Sumpah ya ada apa sih dengan menjadi dewasa? Banyak banget tanggungan yang harus dipenuhi, tapi waktunya gak banyak huhu trus malah curhat ya pokoknya intinya, gue kangen ngoceh sotoy di sini.

Ini gue bela-belain nulis karena, well, ini udah terlalu terlambat. Acaranya udah jalan, vibenya udah kenceng, dan gue belum mention itu sama sekali. Ya, apalagi yang paling banyak diperbincangkan akhir-akhir ini kalo bukan

A S I A N   G A M E S

Gambar dari sini.

Udahlah gue gamau terlalu banyak cingcong soal betapa besarnya acara ini bagi Tanah Air, betapa ini adalah sebuah milestone bagi negara kita untuk dipandang oleh mata internasional, la la li li bukan, gue lebih pengen ngomong soal perasaan gue sendiri terhadap acara ini, yang sejujurnya,

sangat gue nikmati.

Jujur, pada awalnya gue pesimis. Duh, ini Indonesia. Udah terlalu banyak contoh kasusnya, dan terlalu banyak oknum yang bisa bikin semuanya berantakan dan memalukan bangsa. Jadi meski kehadirannya sudah digembar-gemborkan semenjak dua tahun sebelumnya, gue belum merasa ke-grande-an acara ini sampai akhirnya tibalah 18 Agustus 2018.


The Opening Ceremony

Gambar dari sini.

Sayangnya, gue cuma nonton dari rumah. Dan itu menjadi salah satu penyesalan terbesar gue tahun ini, thanks to the stupid pessimistic side of me.

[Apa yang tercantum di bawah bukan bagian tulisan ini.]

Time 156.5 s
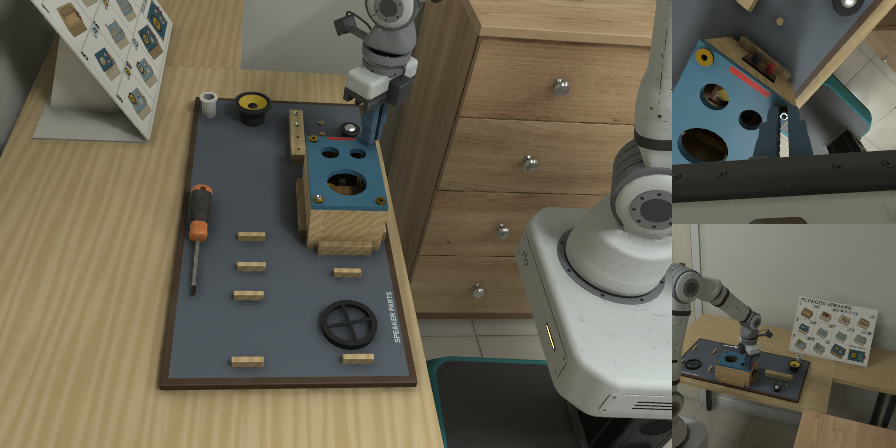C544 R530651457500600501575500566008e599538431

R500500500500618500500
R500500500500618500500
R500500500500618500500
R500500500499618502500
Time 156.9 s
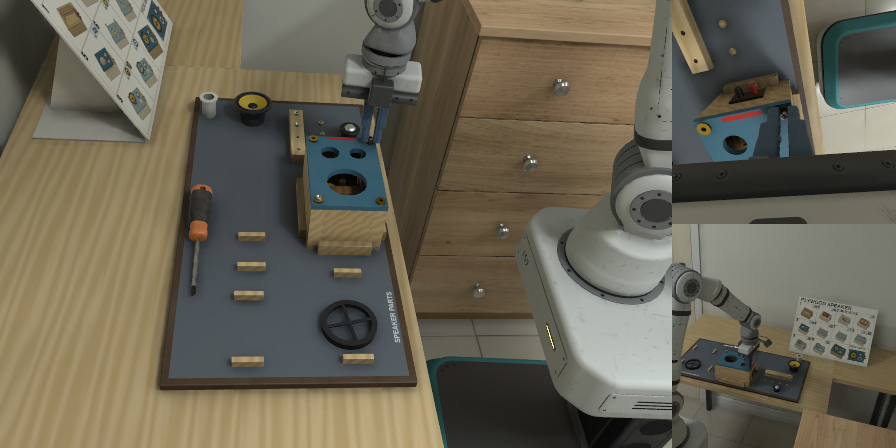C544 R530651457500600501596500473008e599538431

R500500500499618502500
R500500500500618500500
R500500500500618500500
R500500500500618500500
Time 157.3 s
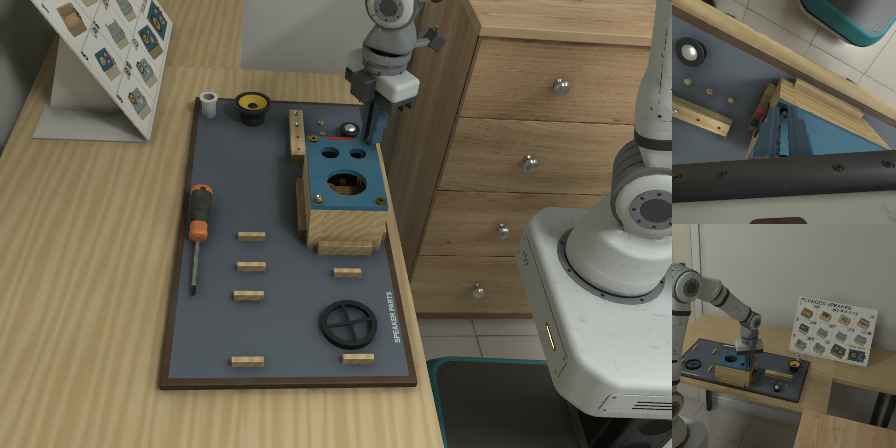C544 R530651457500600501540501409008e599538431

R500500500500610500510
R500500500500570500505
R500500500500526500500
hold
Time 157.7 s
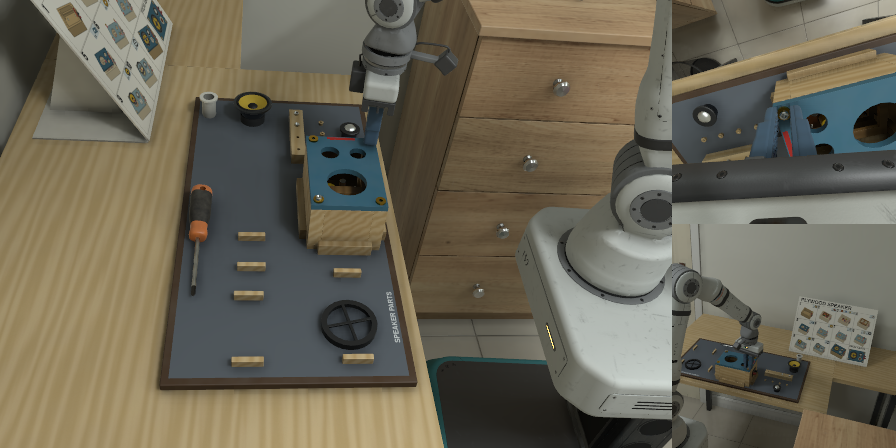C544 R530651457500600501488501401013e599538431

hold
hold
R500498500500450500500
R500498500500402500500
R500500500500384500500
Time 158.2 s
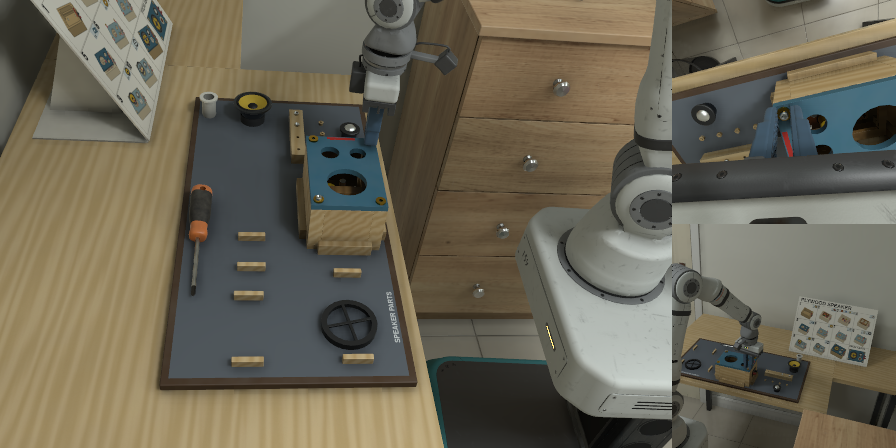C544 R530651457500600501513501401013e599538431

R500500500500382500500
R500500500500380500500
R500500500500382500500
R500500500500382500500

Gue gak nyangka acara pembukaannya bakal segrande itu, sebagus itu, sedramatik itu. Kaget sih, asli, karena rasa pesimis gue setinggi itu. Apa yang ditampilin di GBK saat itu, menurut gue udah kelas internasional. Agak lebay emang kalo gue bilang gue merinding -padahal cuma liat lewat TV wkwk- tapi ya, gue merinding. Karena ini diliat satu dunia bos! Well, at least diliat satu Asia.

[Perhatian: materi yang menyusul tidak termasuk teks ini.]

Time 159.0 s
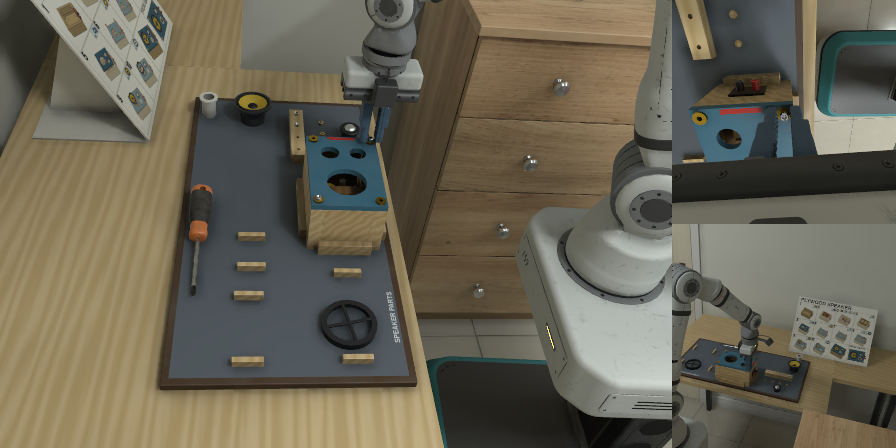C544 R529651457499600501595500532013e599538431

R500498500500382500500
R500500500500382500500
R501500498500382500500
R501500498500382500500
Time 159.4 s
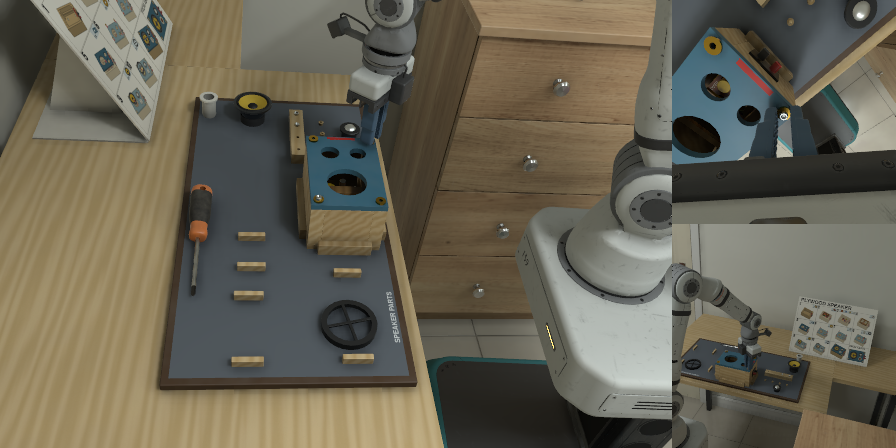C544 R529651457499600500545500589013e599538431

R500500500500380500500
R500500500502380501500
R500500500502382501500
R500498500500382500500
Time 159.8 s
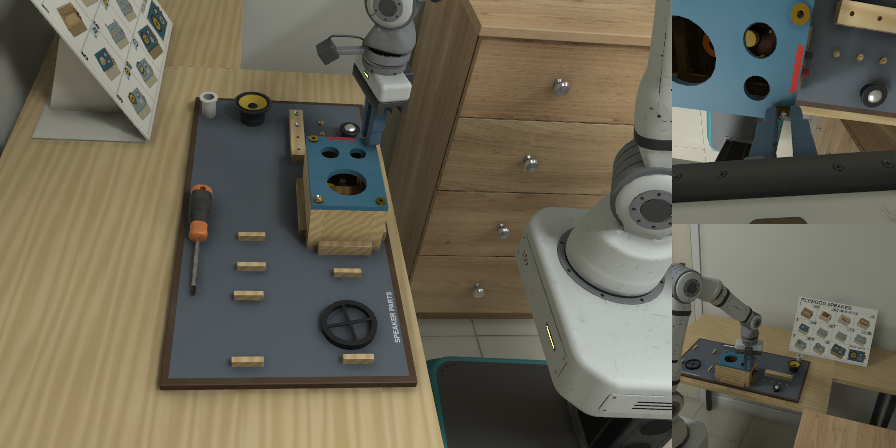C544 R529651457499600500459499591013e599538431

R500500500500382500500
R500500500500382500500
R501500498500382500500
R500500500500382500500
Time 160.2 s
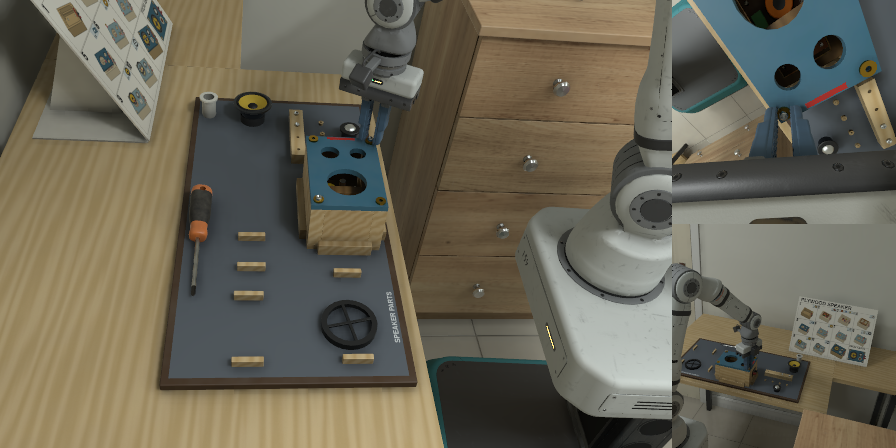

Yang bikin makin hepi adalah karena para performernya cuma muncul secimit-cimit, gak yang satu penyanyi muncul ampe berkali-kali dengan gonta-ganti kostum hey ini bukan konser lau. Gue gak butuh nonton Raisa dan Tulus, yang gue butuhkan adalah pentas yang Indonesia banget, dan untungnya, itulah yang ditampilkan.

Endingnya, ketika para atlet saling oper obor hingga Mbak Susi Susanty naik gunung, yah, bohong sih gue kalo gue bilang gue gak nangis. Untung waktu itu gue sendokiran di rumah, jadi bebas mewek saking bahagia dan bangganya ngeliat itu acara.

Tapi kalo boleh jujur sih ya, ke-nangis-an paling utama gue justru terjadi pas parade atlet dari tiap-tiap negara partisipan Asian Games. Bukan, bukan pas Indonesia -yaa itu lumayan bikin mata banjir sih. Gue banjir parah pas Korea keluar.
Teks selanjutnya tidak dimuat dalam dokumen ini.